Evaluation & Quality/Agent-Specific Evaluation
Advanced9 min

Trajectory Match: AgentEvals Package

The agentevals package provides formal trajectory evaluation with four match modes (strict, unordered, subset, superset) and LLM-as-judge trajectory scoring.

Quick Reference

  • agentevals is a dedicated package for evaluating agent tool-call trajectories
  • Four match modes: strict (exact order), unordered (same calls, any order), subset, superset
  • LLM-as-judge trajectory evaluator for semantic comparison of agent behavior
  • Works with or without reference trajectories — reference-free for production monitoring
  • Integrates with LangSmith datasets and experiments for systematic evaluation
  • pip install agentevals to get started

What Is Trajectory Evaluation?

Definition

Trajectory evaluation assesses not just the final answer but the sequence of actions (tool calls) an agent took to get there.

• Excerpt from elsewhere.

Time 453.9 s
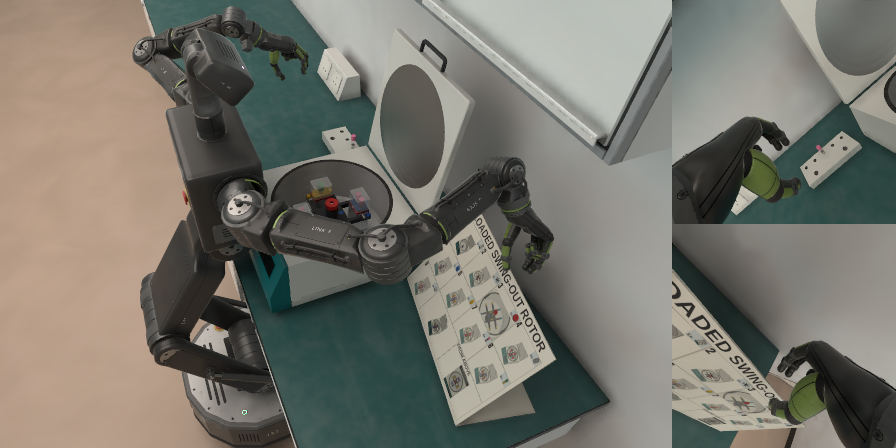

Two agents might produce the same answer, but one made 3 efficient tool calls while the other made 15 redundant ones. Trajectory eval catches this difference.

A trajectory is the ordered list of tool calls an agent made during execution: [{tool: 'search', args: {query: 'LangGraph state'}}, {tool: 'read_file', args: {path: 'docs.md'}}, ...]. Trajectory evaluation compares actual trajectories against reference trajectories or evaluates them against quality criteria.